Je vois le médecin dans l'après midi et il m'annonce que c'est la fin. La maladie est partout. Méningite carcinomateuse. Karine va mourir, c'est une question d'heures, de jours peut être. Je vais récupérer les enfants à l'école et leur annonce la nouvelle. Tous viennent voir leur maman une dernière fois. Ils pleurent mais ils savaient. Nous le leur avions dit, ils étaient préparé. Mais quand même...

Dans la soirée, elle réagit, mais la seule chose que l'on arrive à comprendre, c'est qu'elle souffre de nouveau, qu'elle ne va pas bien. On essaye de la soulager, de lui faire changer de position, rien n'y fait. Je vais voire les infirmiers qui vont la plonger dans un coma artificiel léger.
Je passe la nuit près d'elle. Elle dort. Les enfants sont chez leur cousine et ils ont bien réagit. Ils vont bien.

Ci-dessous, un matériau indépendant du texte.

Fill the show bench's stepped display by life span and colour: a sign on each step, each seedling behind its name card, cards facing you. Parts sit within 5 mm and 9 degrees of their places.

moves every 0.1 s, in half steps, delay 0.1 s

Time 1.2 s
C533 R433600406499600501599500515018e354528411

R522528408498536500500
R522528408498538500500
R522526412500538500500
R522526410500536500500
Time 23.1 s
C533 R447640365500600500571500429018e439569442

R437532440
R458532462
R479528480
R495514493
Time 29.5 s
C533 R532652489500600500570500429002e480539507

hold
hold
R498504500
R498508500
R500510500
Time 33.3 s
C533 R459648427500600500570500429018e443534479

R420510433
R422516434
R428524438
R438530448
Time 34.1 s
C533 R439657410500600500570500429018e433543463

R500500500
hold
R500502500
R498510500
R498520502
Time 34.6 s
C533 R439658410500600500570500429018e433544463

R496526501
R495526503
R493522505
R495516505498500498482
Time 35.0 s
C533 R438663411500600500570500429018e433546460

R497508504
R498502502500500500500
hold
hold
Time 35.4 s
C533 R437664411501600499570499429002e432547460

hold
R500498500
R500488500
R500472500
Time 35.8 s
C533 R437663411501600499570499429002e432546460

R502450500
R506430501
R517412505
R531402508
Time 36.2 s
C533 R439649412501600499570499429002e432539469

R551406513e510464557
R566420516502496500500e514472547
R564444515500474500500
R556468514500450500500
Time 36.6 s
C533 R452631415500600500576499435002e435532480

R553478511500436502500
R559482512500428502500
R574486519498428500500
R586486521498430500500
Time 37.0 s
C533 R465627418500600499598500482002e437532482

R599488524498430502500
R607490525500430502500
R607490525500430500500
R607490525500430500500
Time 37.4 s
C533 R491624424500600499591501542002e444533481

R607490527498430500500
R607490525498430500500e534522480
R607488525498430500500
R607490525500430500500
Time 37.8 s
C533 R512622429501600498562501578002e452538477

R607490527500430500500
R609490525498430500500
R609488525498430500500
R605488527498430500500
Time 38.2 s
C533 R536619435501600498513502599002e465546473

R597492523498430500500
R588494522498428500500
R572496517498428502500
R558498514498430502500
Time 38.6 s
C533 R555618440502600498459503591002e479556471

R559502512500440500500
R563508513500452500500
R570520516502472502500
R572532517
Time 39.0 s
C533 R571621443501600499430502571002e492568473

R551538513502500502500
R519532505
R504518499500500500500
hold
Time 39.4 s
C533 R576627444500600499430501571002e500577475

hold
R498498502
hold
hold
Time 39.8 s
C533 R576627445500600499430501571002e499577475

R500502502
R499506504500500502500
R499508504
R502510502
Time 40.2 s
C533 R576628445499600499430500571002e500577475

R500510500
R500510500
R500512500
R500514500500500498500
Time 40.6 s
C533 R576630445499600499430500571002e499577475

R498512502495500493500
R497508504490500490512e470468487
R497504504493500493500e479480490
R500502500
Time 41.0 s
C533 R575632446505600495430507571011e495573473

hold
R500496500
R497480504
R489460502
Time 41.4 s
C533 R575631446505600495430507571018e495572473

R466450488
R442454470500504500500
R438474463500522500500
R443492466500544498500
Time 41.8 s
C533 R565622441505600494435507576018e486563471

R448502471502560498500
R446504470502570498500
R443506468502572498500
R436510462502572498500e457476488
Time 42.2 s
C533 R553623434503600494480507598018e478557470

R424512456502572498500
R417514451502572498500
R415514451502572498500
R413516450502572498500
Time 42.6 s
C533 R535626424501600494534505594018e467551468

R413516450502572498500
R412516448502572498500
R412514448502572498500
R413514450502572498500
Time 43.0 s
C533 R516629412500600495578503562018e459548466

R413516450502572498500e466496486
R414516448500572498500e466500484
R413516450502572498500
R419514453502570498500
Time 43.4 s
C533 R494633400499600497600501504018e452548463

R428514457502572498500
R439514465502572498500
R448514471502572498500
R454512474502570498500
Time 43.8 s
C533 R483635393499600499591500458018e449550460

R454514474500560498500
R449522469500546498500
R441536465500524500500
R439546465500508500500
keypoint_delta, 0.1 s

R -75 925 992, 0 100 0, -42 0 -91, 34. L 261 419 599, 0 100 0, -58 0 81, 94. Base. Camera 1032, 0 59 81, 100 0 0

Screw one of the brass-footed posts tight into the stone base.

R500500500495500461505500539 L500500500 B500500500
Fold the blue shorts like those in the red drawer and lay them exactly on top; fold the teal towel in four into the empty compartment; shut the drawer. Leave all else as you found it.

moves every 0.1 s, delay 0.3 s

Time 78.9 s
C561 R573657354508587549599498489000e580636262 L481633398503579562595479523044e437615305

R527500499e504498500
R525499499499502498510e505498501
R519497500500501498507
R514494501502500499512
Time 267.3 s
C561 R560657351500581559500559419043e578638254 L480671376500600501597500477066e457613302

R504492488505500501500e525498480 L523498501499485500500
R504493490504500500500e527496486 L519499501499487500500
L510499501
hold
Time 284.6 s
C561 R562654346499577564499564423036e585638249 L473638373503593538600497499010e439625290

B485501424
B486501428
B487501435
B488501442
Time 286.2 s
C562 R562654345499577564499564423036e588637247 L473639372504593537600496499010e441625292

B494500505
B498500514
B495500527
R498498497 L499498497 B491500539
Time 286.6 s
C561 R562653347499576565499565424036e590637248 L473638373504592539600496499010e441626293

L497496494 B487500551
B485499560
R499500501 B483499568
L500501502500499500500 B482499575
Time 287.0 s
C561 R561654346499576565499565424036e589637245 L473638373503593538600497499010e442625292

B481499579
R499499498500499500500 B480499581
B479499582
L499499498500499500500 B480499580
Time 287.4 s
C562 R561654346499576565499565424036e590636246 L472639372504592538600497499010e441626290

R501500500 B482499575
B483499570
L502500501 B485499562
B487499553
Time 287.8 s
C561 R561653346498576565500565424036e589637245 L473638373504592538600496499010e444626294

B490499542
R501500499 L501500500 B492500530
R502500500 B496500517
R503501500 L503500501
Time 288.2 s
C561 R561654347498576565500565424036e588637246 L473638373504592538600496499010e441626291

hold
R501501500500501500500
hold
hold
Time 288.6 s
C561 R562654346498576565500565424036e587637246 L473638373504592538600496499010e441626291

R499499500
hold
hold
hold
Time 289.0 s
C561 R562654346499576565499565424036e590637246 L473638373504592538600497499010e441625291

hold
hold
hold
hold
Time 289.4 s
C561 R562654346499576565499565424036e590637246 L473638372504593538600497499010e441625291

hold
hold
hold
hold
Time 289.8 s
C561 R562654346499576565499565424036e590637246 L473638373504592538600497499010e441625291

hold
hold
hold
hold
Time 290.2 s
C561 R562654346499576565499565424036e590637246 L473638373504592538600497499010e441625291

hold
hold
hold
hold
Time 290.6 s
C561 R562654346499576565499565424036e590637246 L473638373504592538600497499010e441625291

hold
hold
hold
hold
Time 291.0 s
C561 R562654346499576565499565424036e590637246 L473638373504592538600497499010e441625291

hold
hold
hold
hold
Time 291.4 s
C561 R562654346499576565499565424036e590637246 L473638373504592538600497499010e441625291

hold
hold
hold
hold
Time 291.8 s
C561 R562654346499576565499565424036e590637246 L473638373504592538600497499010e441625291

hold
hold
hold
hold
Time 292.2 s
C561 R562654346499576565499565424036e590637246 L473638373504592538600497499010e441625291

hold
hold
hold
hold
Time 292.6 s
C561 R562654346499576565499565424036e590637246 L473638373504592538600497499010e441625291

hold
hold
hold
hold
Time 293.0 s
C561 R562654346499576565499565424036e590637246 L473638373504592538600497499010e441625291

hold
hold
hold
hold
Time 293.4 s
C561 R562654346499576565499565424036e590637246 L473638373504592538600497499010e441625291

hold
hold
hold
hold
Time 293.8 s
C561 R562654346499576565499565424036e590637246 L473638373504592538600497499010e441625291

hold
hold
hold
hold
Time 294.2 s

La matinée de mardi se passe. Je reçois la visite du père Jean-Baptiste, Aumônier au collège des grands. Il me dit qu'il a vu Adèle, la plus "grande" des jumelles et qu'il est venu pour Karine. Il lui administre le sacrement des malades. Dans l'après midi, elle reçoit la visite de quelques amies infirmières. Je profite de ce moment pour aller parler avec la psychologue de la clinique pour la gestion de l'après. On vient nous interrompre, Karine est en train de partir. Sa respiration s'est faite plus difficile soudainement et ses collèges de réanimation savent exactement ce qui se passe. J'arrive dans la chambre pour la prendre dans mes bras, lui dire les derniers mots. L'encourager à partir, que je gère la situation, que les enfants s'en sortiront. Qu'elle peut être rassurée. Qu'elle ne s'accroche pas inutilement.

Elle respire encore deux fois, faiblement et puis s'arrête. Il est 15h10.